That I fucking hate the Marvel movies?
I don't care about them, I don't understand them, I don't want to understand them, I never want to watch another one ever again.
But I keep watching them because I like us spending time together, even if it's watching shit tv. I like that they want to share something they love with me, I like how they get pleasure from feeling that they're teaching me about something.
This afternoon they were arguing about which order I should watch particular movies in so I can understand them better. I pictured myself saying "Actually boys, I don't like any of them. I don't care which order I watch them in. I don't want to watch another one ever again in my entire life".
They would be genuinely shocked.
I wouldn't tell them now because I would lose out on hanging out with them. But should I ever tell them? What would they say if I tell them when they're 45? Will they feel cheated out of fond childhood memories? Will they laugh at all the time I wasted? Will they love me more because I spent hours of my life sitting with them staring into space just because I love them?

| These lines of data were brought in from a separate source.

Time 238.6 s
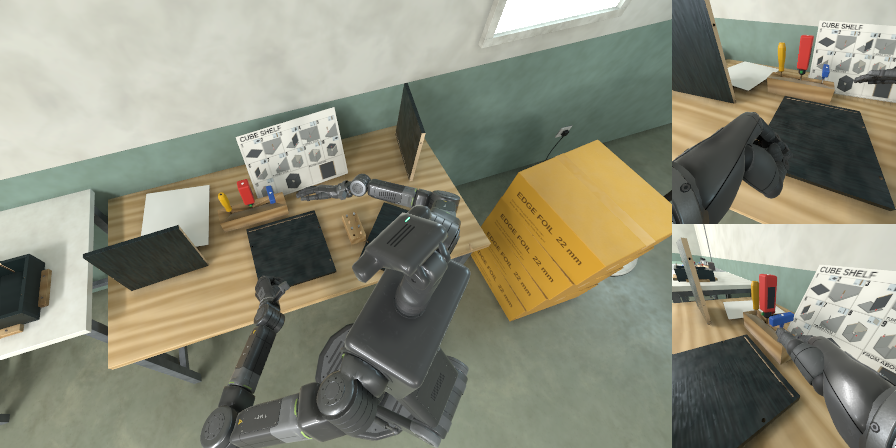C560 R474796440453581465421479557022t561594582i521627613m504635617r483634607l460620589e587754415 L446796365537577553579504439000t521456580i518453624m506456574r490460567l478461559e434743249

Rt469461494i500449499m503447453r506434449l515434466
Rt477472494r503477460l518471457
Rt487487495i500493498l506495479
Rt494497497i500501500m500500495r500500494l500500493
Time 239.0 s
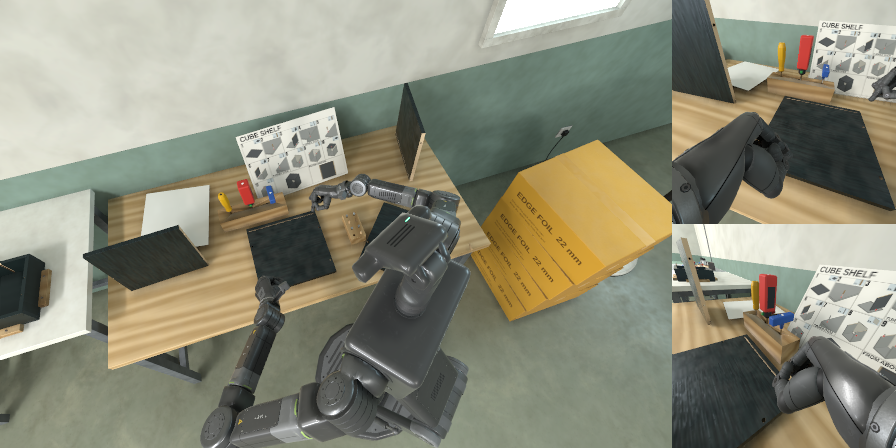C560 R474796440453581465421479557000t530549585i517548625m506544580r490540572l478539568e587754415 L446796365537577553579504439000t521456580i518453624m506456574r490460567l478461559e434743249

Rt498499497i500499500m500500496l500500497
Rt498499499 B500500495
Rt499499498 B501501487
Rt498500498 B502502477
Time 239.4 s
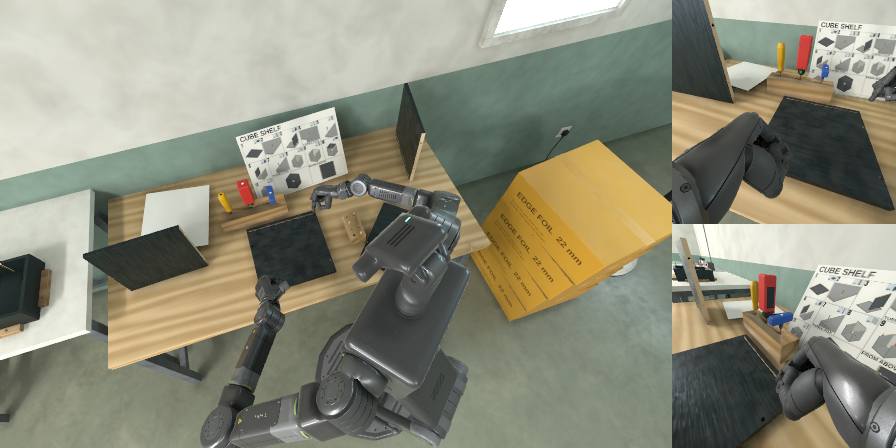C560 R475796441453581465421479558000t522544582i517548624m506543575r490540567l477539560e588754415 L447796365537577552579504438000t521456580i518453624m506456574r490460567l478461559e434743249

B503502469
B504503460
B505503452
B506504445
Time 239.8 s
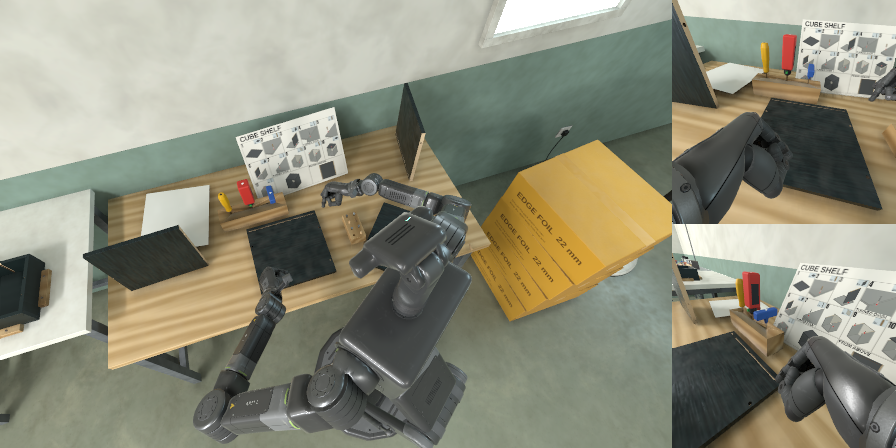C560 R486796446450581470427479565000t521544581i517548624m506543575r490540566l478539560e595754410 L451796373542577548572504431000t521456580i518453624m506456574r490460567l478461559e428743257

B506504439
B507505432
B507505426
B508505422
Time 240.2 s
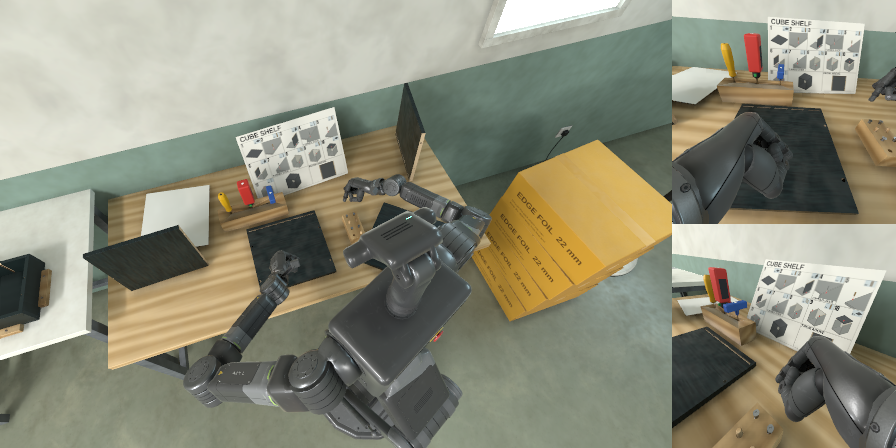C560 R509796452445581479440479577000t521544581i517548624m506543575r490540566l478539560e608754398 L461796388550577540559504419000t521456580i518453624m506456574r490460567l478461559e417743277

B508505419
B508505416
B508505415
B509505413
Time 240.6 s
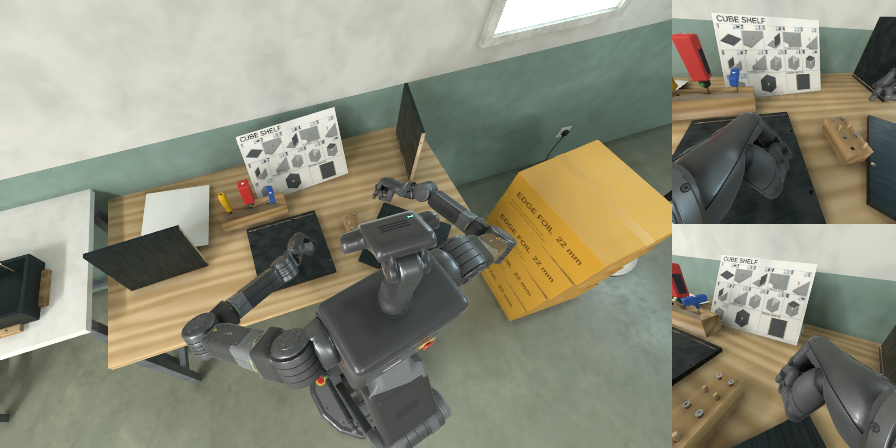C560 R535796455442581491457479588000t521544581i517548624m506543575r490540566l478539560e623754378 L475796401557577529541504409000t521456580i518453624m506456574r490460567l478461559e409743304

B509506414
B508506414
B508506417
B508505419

Right now I am sitting beside them while they watch Dr Strange, so I am prepared for when we go to the cinema next week to see Dr Strange 2. I can hardly wait. I am sitting here without a clue what's going in in the film, fantasising about confessing my deepest darkest secret. We're going to a cinema in the next town with reclining chairs so I'll probably fall asleep within the first 10 minutes.
They're teenagers btw, I should probably just be grateful they want to be in the same room as me.